Why should this be the case? Helmholtz has given the answer. Up to the tones which require these points as nodes the overtones all form chords with the fundamental; but the sixth and eighth overtones of the wire do not enter into such chords; they are dissonant tones, and hence the desirability of doing away with them. This is accomplished by making the point at which a node is required that on which the hammer falls. The possibility of the tone forming is thereby shut out, and its injurious effect is avoided.
The strings of the Æolian harp are divided into harmonic parts by a current of air passing over them. The instrument is usually placed in a window between the sash and frame, so as to leave no way open to the entrance of the air except over the strings. Sir Charles Wheatstone recommends the stretching of a first violin-string at the bottom of a door which does not closely fit. When the door is shut, the current of air entering beneath sets the string in vibration, and when a fire is in the room, the vibrations are so intense that a great variety of sounds are simultaneously produced.[40] A gentleman in Basel once constructed with iron wires a large instrument which he called the weather-harp or giant-harp, and which, according to its maker, sounded as the weather changed. Its sounds were also said to be evoked by changes of terrestrial magnetism. Chladni pointed out the error of these notions, and reduced the action of the instrument to that of the wind upon its strings.
§ 11. Young’s Optical Illustrations
Finally, with regard to the vibrations of a wire, the experiments of Dr. Young, who was the first to employ optical methods in such experiments, must be mentioned. He allowed a sheet of sunlight to cross a pianoforte-wire, and obtained thus a brilliant dot. Striking the wire he caused it to vibrate, the dot described a luminous line like that produced by the whirling of a burning coal in the air, and the form of this line revealed the character of the vibration. It was rendered manifest by these experiments that the oscillations of the wire were not confined to a single plane, but that it described in its vibrations curves of greater or less complexity. Superposed upon the vibration of the whole string were partial vibrations, which revealed themselves as loops and sinuosities. Some of the lines observed by Dr. Young are given in Fig. 51. Every one of these figures corresponds to a distinct impression made by the wire upon the surrounding air. The form of the sonorous wave is affected by these superposed vibrations, and thus they influence the clang-tint or quality of the sound.
Fig. 51.
SUMMARY OF CHAPTER III
The amount of motion communicated by a vibrating string to the air is too small to be perceived as sound, even at a small distance from the string.
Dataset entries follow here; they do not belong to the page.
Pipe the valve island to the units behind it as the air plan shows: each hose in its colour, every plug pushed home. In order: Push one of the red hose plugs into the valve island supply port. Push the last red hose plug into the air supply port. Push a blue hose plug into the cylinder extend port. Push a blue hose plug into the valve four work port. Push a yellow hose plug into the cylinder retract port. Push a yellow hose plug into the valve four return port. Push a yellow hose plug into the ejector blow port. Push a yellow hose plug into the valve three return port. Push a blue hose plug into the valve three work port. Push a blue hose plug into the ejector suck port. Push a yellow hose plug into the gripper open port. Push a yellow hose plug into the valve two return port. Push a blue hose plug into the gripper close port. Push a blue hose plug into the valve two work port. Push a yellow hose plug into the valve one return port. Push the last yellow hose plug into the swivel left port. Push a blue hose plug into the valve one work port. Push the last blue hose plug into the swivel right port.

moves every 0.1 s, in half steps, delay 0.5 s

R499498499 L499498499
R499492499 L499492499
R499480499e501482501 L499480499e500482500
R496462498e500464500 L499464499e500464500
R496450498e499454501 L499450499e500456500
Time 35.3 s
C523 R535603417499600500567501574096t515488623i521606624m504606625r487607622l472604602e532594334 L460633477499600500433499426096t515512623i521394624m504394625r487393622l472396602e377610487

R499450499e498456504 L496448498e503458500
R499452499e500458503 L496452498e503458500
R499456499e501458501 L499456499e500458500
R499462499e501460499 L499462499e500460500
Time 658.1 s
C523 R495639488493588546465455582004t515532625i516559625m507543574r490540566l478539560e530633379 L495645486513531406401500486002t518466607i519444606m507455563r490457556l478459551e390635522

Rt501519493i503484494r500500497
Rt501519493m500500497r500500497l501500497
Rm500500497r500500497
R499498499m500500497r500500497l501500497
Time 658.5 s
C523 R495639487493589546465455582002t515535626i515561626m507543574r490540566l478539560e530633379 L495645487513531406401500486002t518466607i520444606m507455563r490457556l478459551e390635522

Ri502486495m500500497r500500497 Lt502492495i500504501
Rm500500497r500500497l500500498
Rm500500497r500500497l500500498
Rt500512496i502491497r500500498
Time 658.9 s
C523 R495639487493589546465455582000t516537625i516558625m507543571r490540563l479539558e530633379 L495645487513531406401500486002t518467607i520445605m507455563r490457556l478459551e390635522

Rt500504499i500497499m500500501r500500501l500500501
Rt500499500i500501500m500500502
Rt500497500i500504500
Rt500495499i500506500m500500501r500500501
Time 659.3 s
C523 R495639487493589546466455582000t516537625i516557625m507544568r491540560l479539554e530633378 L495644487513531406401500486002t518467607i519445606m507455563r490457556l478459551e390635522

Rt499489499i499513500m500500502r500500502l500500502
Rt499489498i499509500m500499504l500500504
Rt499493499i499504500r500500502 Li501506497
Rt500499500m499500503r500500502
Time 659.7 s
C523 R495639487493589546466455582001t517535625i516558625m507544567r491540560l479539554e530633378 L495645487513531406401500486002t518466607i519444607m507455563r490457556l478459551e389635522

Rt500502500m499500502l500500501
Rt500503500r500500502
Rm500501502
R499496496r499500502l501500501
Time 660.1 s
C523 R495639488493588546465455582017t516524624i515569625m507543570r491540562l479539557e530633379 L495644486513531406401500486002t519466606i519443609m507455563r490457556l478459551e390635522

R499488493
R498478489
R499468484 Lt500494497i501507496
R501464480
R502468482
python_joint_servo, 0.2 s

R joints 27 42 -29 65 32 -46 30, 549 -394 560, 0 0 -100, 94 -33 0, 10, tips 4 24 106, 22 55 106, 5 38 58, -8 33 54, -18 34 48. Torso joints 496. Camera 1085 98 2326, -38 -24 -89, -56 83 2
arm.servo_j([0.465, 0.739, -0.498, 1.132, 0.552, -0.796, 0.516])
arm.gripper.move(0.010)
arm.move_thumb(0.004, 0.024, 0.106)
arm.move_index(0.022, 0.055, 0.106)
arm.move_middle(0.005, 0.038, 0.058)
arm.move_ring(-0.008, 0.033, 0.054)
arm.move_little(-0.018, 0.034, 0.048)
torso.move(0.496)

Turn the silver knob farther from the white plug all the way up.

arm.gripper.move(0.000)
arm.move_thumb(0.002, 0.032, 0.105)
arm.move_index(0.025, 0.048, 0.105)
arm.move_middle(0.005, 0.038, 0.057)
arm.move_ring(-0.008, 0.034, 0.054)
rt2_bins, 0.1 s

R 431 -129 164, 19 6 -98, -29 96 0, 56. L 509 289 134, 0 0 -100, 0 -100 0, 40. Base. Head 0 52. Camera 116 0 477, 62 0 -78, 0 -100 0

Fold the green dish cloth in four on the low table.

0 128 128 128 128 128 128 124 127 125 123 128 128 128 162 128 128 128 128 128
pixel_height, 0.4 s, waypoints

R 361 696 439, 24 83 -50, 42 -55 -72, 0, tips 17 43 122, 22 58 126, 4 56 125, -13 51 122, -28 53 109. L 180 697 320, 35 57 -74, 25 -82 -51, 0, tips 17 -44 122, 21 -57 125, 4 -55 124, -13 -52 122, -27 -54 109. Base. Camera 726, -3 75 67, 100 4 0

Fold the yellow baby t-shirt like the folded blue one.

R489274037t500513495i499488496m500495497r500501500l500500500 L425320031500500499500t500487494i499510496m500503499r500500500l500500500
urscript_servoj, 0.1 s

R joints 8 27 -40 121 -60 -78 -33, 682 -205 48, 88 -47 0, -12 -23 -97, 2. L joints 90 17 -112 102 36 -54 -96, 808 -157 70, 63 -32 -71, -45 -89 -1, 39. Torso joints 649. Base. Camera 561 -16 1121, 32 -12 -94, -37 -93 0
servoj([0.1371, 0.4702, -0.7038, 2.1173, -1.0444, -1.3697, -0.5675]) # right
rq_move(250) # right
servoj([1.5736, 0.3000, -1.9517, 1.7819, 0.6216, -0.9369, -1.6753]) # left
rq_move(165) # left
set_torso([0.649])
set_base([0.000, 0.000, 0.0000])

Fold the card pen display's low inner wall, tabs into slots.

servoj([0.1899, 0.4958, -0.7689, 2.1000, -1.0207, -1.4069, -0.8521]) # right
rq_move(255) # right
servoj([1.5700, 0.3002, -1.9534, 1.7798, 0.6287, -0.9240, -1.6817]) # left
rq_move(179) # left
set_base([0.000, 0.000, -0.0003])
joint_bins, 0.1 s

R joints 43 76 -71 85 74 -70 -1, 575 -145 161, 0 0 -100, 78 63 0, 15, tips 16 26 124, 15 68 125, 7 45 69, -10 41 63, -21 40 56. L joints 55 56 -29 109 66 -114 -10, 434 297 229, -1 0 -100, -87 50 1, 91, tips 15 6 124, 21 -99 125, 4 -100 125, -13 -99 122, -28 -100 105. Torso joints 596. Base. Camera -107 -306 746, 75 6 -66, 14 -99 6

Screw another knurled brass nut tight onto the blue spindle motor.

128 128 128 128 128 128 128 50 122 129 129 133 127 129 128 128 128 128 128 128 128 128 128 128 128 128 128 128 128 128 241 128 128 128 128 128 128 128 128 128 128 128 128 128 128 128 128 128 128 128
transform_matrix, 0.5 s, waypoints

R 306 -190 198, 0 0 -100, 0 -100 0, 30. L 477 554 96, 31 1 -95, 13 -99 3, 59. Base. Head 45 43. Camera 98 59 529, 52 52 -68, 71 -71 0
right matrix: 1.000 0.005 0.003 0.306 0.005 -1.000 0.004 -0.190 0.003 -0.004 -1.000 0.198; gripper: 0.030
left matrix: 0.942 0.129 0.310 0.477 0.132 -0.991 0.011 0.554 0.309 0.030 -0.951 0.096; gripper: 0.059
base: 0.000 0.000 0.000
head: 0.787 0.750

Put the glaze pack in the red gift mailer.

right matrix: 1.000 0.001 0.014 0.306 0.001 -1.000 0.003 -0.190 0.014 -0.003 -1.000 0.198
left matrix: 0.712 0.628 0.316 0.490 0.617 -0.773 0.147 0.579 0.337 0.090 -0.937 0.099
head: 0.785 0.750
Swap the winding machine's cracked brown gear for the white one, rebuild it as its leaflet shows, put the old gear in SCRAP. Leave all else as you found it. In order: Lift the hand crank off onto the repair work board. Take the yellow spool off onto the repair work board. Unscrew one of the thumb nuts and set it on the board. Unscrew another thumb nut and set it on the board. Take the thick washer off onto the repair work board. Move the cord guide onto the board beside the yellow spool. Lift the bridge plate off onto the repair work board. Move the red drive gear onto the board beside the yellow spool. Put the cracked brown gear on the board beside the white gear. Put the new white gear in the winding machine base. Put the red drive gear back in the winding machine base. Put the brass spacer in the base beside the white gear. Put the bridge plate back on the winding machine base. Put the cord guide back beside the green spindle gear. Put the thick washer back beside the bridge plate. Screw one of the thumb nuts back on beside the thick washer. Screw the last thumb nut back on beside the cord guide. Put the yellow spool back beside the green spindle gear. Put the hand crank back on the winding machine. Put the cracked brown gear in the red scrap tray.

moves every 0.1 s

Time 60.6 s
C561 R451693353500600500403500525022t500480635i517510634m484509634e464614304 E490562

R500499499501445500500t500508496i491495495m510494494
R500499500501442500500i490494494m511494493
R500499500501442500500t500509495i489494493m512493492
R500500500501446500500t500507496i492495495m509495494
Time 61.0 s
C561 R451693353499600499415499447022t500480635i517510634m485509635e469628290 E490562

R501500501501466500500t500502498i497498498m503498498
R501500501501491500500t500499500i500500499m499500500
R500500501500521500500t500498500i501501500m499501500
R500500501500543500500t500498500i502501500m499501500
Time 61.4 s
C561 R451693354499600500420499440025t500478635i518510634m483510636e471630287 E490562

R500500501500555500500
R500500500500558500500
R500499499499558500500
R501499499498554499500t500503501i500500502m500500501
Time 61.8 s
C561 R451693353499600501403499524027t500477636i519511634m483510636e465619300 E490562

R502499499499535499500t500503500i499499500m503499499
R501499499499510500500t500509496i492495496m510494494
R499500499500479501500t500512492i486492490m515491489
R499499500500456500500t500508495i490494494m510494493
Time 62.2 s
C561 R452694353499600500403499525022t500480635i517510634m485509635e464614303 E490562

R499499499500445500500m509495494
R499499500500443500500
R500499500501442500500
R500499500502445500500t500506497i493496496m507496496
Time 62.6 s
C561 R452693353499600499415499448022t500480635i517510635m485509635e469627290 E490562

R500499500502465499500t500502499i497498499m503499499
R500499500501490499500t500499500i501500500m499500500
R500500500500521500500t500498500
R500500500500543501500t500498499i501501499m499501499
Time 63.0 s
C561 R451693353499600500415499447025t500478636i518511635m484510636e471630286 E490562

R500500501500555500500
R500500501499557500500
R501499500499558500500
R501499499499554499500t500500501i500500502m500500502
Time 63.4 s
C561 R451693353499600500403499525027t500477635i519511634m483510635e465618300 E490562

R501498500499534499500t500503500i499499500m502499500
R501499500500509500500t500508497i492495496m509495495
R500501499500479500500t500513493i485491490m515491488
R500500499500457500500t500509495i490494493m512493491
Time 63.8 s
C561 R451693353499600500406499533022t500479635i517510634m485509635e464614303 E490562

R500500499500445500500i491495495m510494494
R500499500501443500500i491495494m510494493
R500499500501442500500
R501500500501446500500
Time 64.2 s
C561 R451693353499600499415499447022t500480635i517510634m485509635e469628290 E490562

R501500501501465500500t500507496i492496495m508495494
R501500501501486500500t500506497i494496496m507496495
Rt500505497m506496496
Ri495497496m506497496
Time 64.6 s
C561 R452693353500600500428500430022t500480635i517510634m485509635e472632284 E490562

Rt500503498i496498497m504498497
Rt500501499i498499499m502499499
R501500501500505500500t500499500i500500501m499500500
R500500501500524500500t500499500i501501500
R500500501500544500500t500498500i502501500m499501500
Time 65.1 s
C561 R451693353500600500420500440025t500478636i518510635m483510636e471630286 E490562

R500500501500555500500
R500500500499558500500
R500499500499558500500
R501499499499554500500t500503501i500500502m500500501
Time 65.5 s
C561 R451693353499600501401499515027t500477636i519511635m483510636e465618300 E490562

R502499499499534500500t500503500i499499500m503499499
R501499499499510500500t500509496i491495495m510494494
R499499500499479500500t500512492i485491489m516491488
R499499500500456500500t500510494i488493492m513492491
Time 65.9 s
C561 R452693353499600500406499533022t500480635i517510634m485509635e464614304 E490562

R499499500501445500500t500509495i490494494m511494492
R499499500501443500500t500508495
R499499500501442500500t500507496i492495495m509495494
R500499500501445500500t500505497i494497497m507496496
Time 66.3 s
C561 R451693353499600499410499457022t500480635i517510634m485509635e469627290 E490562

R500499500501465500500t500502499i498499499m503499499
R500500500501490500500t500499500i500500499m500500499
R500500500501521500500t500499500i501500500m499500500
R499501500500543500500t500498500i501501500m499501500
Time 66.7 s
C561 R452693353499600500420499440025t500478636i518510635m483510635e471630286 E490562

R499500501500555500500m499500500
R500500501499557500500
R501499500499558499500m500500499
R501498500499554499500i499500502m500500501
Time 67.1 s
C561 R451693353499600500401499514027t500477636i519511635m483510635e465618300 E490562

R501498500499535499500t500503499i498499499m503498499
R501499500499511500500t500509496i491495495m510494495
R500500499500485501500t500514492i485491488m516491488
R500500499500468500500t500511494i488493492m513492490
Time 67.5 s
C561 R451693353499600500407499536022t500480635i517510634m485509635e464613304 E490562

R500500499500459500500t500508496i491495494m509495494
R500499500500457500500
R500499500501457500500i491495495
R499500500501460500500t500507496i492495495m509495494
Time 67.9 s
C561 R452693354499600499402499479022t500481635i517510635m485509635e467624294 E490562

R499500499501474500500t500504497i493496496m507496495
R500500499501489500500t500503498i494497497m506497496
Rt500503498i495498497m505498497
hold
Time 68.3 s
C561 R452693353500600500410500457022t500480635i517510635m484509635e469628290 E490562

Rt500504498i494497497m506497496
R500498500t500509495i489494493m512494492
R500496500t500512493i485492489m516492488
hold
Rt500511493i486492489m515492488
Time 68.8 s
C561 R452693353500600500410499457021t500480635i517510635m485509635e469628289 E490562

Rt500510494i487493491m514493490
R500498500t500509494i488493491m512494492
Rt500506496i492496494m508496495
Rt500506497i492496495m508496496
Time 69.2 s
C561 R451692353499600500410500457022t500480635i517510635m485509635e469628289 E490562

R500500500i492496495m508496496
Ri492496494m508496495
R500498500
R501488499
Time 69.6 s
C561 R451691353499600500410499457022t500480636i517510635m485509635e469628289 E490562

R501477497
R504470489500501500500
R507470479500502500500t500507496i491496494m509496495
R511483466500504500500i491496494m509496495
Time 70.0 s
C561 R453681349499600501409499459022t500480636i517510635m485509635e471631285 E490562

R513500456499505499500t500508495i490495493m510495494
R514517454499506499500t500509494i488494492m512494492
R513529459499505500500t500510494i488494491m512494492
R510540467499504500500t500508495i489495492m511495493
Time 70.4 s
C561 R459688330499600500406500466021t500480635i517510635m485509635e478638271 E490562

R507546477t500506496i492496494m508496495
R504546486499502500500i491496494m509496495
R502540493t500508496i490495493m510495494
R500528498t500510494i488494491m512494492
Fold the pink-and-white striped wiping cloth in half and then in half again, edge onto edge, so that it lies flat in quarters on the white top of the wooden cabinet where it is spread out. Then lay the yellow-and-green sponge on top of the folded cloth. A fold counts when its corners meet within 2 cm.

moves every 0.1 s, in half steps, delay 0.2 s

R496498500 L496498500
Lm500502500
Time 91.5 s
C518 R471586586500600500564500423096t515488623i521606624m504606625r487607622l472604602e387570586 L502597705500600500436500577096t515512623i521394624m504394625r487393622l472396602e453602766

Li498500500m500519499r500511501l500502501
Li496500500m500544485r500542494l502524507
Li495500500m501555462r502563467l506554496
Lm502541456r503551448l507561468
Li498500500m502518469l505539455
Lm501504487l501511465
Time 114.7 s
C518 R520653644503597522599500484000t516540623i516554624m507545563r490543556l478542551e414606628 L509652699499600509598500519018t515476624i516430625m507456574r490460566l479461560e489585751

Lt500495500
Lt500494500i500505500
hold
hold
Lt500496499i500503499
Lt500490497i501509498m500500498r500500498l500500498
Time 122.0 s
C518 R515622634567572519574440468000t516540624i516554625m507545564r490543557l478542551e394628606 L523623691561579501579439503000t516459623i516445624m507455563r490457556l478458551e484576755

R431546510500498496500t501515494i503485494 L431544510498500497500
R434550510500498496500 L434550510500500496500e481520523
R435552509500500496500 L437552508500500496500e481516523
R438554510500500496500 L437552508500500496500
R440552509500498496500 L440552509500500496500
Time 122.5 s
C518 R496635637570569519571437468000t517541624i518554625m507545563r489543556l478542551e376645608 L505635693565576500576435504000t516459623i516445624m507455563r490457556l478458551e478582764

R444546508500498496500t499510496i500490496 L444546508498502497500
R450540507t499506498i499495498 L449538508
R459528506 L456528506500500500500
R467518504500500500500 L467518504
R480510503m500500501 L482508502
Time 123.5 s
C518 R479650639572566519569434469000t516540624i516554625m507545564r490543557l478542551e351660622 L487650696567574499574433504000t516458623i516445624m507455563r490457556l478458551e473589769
When a broad surface vibrates in air, condensations and rarefactions are more readily formed than when the vibrating body is of small dimensions like a string. Hence, when strings are employed as sources of musical sounds, they are associated with surfaces of larger area which take up their vibrations, and transfer them to the surrounding air.
Thus the tone of a harp, a piano, a guitar, or a violin, depends mainly upon the sound-board of the instrument.